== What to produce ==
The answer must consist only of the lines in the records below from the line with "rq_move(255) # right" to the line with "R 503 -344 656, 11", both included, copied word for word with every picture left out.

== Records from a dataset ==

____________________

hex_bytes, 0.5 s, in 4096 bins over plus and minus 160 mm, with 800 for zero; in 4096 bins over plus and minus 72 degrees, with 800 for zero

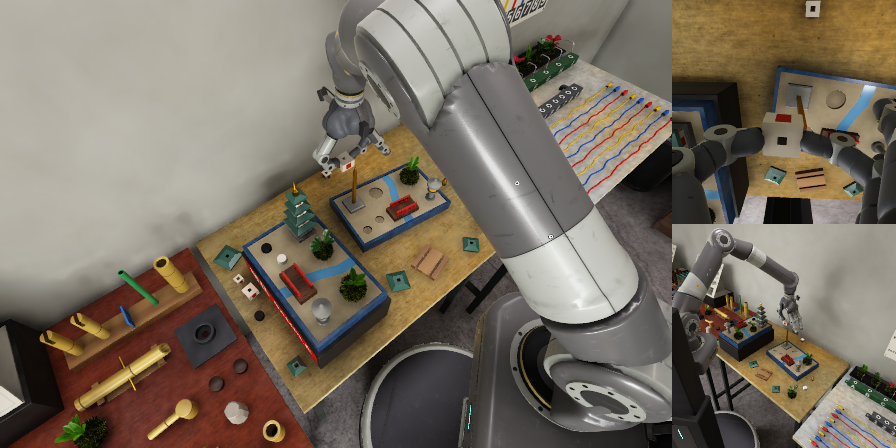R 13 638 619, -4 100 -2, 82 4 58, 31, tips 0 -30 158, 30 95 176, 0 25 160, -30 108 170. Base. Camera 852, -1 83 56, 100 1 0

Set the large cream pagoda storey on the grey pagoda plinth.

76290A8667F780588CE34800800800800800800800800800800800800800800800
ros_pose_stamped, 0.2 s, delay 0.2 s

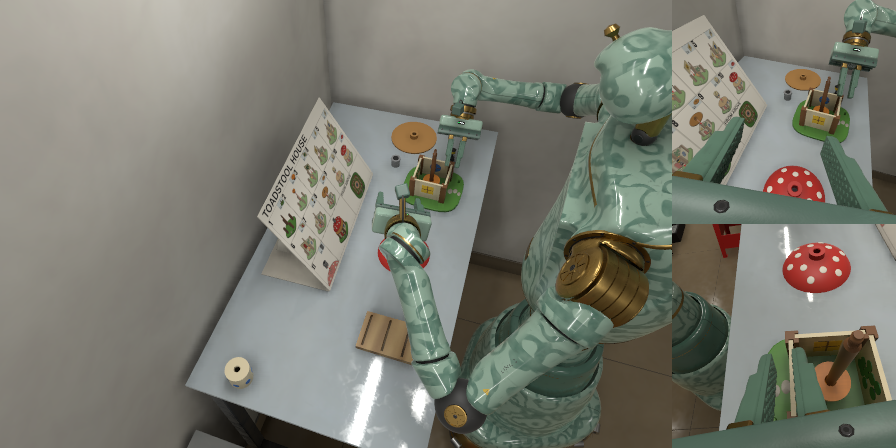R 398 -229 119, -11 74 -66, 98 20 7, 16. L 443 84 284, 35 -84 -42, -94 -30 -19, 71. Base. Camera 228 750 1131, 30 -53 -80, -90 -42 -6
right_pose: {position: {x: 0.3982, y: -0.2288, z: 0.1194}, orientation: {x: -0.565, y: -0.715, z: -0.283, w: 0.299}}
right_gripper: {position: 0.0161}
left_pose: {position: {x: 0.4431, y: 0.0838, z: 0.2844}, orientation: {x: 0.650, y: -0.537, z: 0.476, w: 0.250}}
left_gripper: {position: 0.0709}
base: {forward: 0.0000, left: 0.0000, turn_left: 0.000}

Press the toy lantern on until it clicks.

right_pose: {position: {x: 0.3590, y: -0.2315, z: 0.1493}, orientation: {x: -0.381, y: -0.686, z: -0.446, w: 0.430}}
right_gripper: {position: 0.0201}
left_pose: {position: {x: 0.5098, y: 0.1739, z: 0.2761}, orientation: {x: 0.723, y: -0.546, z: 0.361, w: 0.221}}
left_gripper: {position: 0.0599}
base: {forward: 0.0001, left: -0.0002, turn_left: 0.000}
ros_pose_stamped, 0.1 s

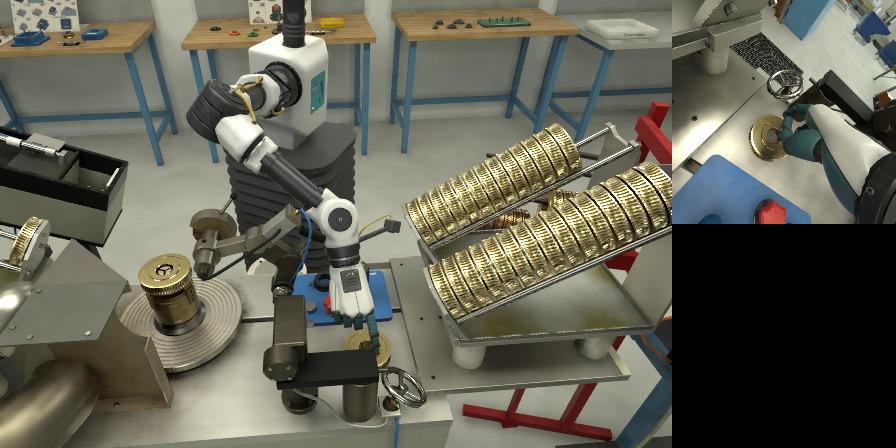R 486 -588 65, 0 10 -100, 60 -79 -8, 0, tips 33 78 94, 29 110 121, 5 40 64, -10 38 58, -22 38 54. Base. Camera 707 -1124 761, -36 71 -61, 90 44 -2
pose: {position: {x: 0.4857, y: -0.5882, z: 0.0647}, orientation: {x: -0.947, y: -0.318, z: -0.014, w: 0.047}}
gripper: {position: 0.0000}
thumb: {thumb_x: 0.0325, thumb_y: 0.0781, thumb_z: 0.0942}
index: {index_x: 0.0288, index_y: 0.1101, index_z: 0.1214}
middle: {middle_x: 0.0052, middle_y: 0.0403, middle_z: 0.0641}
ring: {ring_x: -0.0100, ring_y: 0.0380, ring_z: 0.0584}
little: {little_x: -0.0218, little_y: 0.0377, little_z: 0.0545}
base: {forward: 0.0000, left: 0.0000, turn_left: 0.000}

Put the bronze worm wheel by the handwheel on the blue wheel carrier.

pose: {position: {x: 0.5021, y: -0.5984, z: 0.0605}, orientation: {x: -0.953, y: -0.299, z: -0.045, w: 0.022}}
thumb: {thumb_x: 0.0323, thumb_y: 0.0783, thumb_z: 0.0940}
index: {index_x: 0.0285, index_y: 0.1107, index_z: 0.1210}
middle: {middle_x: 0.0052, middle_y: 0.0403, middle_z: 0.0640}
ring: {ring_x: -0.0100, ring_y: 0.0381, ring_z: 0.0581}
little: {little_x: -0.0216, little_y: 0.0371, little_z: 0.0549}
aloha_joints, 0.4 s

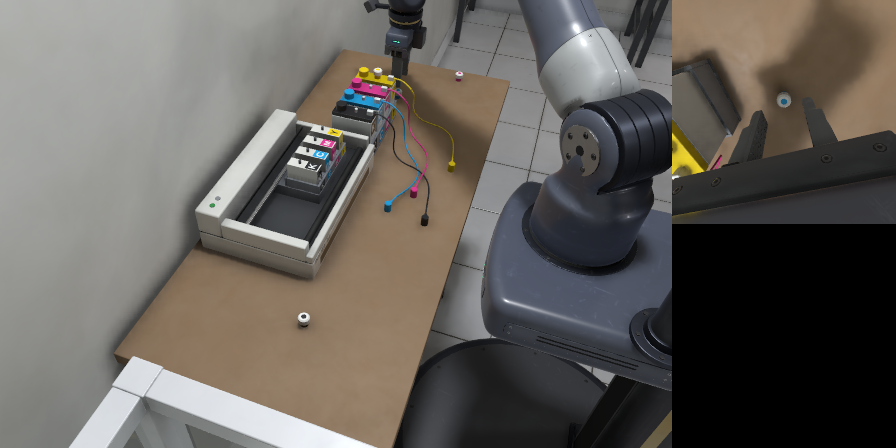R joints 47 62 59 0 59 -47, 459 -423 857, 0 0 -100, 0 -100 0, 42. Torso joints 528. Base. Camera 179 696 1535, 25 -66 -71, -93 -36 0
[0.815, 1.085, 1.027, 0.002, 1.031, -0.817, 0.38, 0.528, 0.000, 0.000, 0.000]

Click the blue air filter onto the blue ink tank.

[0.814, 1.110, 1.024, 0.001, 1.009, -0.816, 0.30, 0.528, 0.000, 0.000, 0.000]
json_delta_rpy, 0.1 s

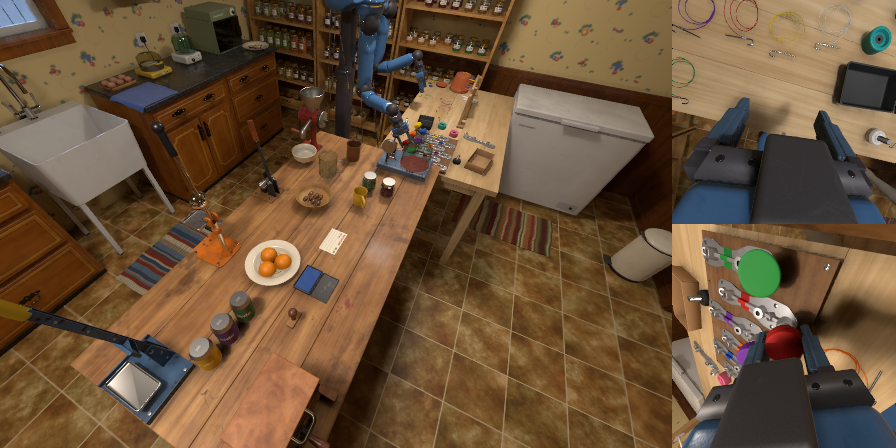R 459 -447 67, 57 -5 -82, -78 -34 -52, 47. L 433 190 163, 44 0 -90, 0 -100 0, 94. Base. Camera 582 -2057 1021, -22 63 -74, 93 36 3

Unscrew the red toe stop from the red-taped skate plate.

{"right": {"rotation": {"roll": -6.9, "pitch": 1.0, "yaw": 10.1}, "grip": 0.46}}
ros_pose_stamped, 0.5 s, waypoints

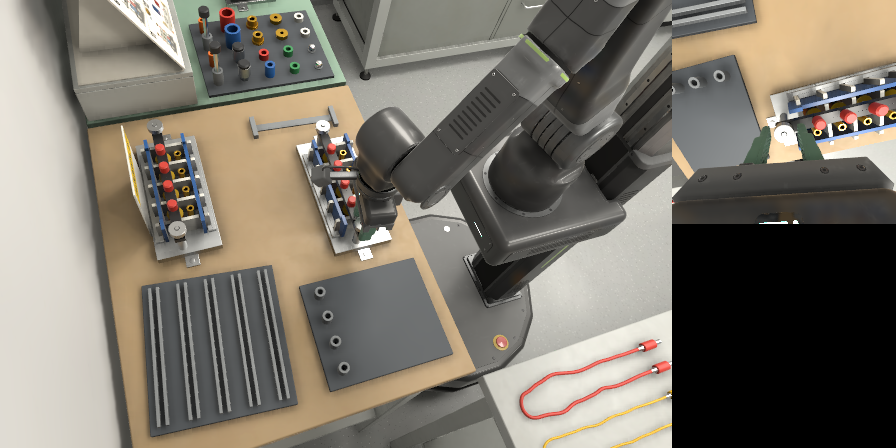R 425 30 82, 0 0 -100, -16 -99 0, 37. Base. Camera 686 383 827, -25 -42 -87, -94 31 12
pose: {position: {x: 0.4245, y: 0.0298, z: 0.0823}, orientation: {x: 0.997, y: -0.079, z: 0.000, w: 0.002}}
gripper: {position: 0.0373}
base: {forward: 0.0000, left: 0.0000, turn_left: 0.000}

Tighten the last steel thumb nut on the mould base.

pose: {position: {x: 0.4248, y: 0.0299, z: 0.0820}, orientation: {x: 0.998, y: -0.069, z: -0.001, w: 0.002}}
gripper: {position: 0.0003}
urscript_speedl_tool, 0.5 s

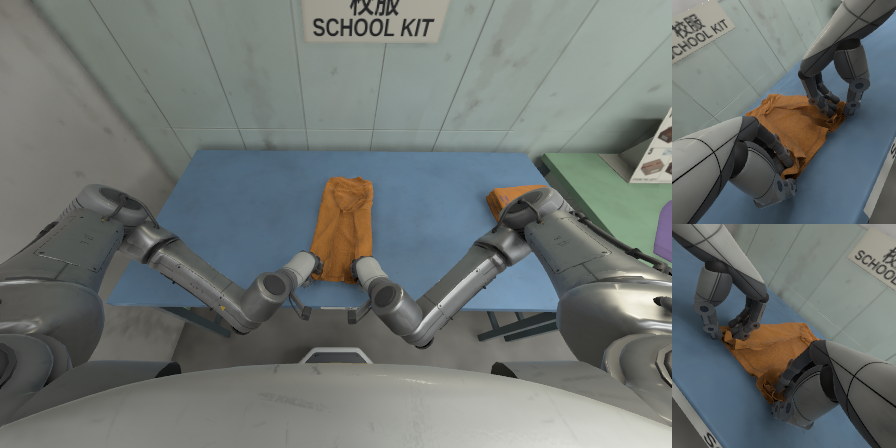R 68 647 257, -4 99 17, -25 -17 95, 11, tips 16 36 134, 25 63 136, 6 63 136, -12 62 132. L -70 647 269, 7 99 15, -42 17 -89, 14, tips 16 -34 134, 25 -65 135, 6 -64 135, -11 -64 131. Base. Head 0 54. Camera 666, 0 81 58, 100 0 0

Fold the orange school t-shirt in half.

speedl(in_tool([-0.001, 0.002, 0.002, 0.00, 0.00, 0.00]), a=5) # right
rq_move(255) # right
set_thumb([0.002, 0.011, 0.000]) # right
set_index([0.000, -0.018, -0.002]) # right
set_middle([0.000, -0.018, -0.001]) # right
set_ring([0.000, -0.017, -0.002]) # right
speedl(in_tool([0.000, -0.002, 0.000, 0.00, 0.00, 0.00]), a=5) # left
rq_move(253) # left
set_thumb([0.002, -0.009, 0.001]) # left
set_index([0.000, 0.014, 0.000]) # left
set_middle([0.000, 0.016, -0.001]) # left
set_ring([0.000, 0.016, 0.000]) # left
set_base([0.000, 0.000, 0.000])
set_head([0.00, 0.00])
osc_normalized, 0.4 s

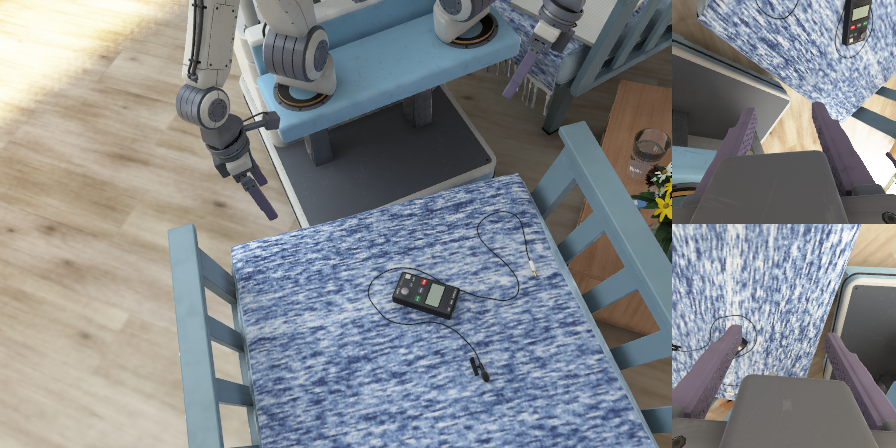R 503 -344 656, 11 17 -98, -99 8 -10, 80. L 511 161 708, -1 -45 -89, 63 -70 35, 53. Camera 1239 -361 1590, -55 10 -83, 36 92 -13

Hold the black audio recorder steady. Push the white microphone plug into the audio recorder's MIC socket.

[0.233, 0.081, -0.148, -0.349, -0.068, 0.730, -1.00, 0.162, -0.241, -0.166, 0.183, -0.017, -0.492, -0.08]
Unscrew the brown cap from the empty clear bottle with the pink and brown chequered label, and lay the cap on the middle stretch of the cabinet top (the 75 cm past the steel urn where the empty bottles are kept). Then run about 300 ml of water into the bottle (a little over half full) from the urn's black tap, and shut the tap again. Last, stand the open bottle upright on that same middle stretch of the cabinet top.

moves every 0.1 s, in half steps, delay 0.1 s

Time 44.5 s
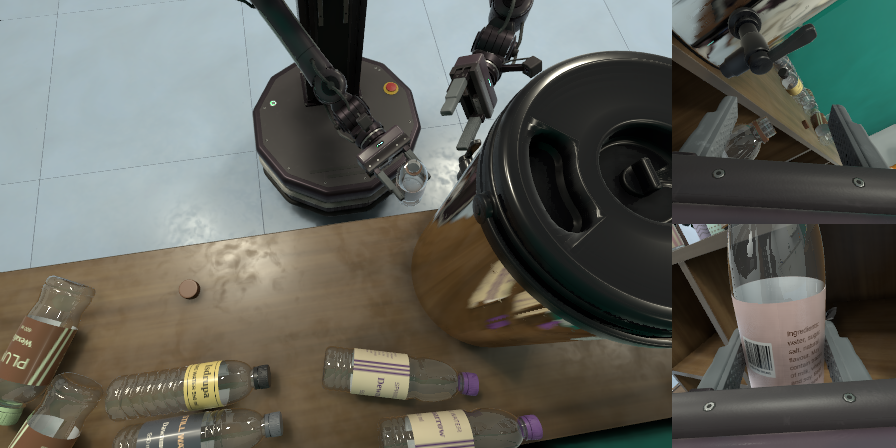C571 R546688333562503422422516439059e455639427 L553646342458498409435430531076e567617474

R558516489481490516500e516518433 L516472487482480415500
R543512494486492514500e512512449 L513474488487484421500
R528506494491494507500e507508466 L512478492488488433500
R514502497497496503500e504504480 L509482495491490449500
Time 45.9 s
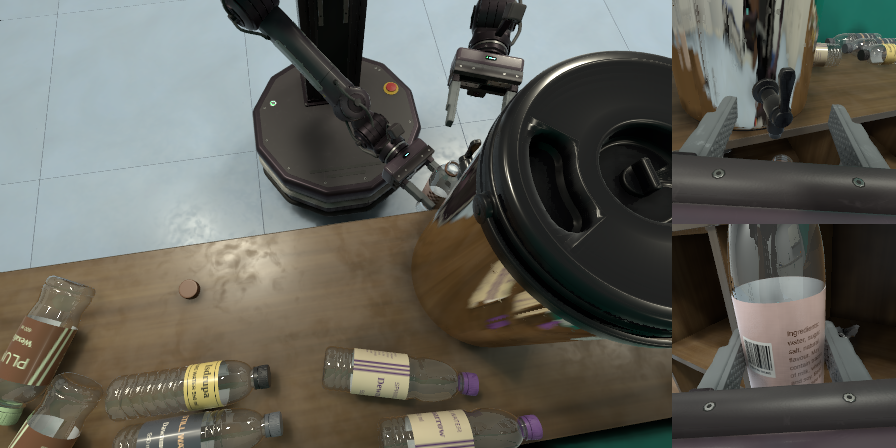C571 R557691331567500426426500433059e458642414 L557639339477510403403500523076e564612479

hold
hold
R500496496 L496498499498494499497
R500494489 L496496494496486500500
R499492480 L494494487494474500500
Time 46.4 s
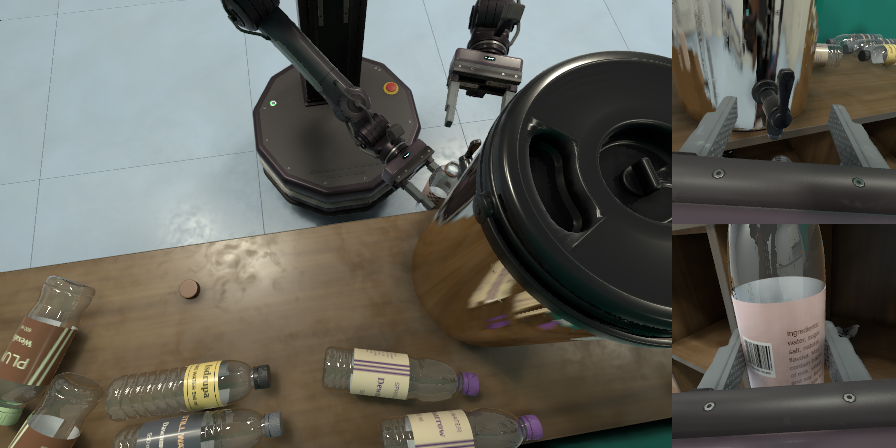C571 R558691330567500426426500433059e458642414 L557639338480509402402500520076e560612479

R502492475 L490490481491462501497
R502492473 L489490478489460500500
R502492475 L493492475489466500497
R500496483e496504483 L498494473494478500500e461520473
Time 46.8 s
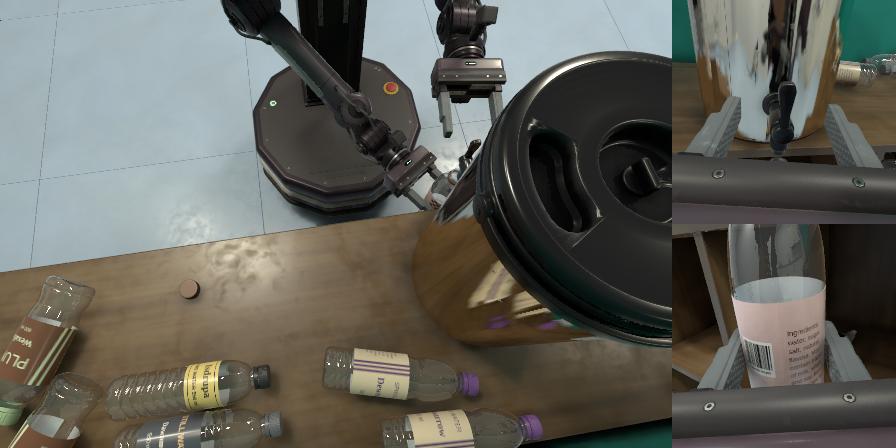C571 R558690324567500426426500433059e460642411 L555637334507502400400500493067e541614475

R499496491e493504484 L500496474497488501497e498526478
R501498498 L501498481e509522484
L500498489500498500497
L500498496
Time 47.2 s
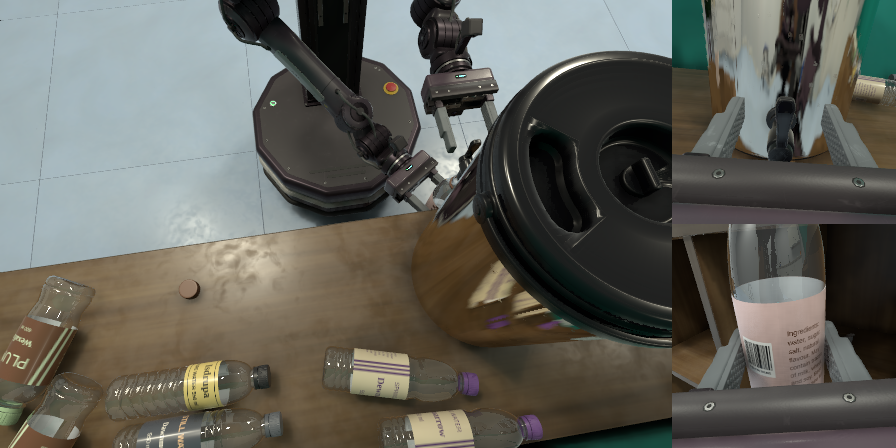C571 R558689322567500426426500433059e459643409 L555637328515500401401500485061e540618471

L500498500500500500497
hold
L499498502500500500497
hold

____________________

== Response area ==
rq_move(255) # right
set_thumb([0.002, 0.011, 0.000]) # right
set_index([0.000, -0.018, -0.002]) # right
set_middle([0.000, -0.018, -0.001]) # right
set_ring([0.000, -0.017, -0.002]) # right
speedl(in_tool([0.000, -0.002, 0.000, 0.00, 0.00, 0.00]), a=5) # left
rq_move(253) # left
set_thumb([0.002, -0.009, 0.001]) # left
set_index([0.000, 0.014, 0.000]) # left
set_middle([0.000, 0.016, -0.001]) # left
set_ring([0.000, 0.016, 0.000]) # left
set_base([0.000, 0.000, 0.000])
set_head([0.00, 0.00])
osc_normalized, 0.4 s

R 503 -344 656, 11 17 -98, -99 8 -10, 80. L 511 161 708, -1 -45 -89, 63 -70 35, 53. Camera 1239 -361 1590, -55 10 -83, 36 92 -13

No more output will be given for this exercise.